Architecture Overview

Rusty Bucket operates on a Host-Guest model:

  1. The Host (Rust): Manages the ECS World, networking (Zero-copy), and the WASM runtime (Wasmtime). It handles the heavy lifting of IO and memory management.
  2. The Guest (WASM Plugins): Contains the game logic. Plugins "subscribe" to ECS components and run logic in isolated sandboxes.
  3. The Bridge: A high-speed memory interface that allows WASM plugins to read and write to the ECS state with minimal serialization overhead.

License

This project is "licensed" under the Unlicense.

Getting Started: The Core TCP Server

This project is set up with a basic asynchronous TCP server that listens for connections on the standard Minecraft port (25565). The server will accept incoming connections and echo back any data it receives.

Prerequisites

  • Rust & Cargo
  • netcat (pre-installed on most Linux/macOS systems)

Running the Server

  1. Clone the repository (if you haven't already):

    git clone <repository-url>
    cd rusty-bucket
    
  2. Run the server: Use Cargo to run the rb-server crate. By default, you will see INFO level logs.

    cargo run -p rb-server
    

    You should see output like: [... INFO rb_protocol] Server listening on 127.0.0.1:25565

Logging

The server uses env_logger, so you can control the log verbosity using the RUST_LOG environment variable.

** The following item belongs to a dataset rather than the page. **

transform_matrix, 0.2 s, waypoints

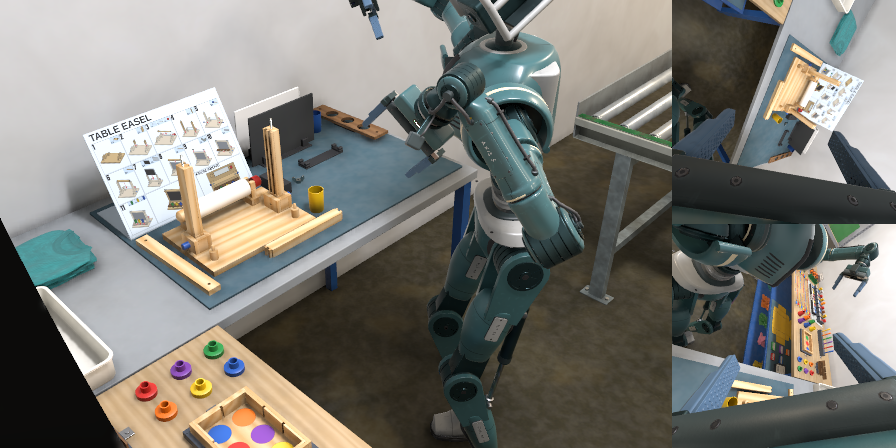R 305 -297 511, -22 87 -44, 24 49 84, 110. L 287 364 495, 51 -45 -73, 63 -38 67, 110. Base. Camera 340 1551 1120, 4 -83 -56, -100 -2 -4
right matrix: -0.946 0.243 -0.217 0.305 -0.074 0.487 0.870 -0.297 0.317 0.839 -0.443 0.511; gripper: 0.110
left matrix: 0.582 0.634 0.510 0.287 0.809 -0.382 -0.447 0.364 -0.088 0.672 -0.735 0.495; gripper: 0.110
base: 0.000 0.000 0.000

For example, to see DEBUG level logs from all crates, you can run:

RUST_LOG=debug cargo run -p rb-server

To see TRACE logs only from rb-protocol, you would run:

RUST_LOG=rb_protocol=trace cargo run -p rb-server

Testing the Server

  1. Open a new terminal window.

  2. Connect to the server using netcat:

    nc localhost 25565
    
  3. Send a message: Type any message (e.g., Hello, server!) and press Enter.

  4. See the echo: The server will immediately send the same message back to your netcat session. You will see your message repeated on the next line.

  5. Check the server logs: In the terminal where the server is running, you will see a message indicating a new connection: [... INFO rb_protocol] New connection from: 127.0.0.1:<some-port>

This confirms the core TCP server is up and running! From here, we can start implementing the Minecraft protocol handshake and packet handling.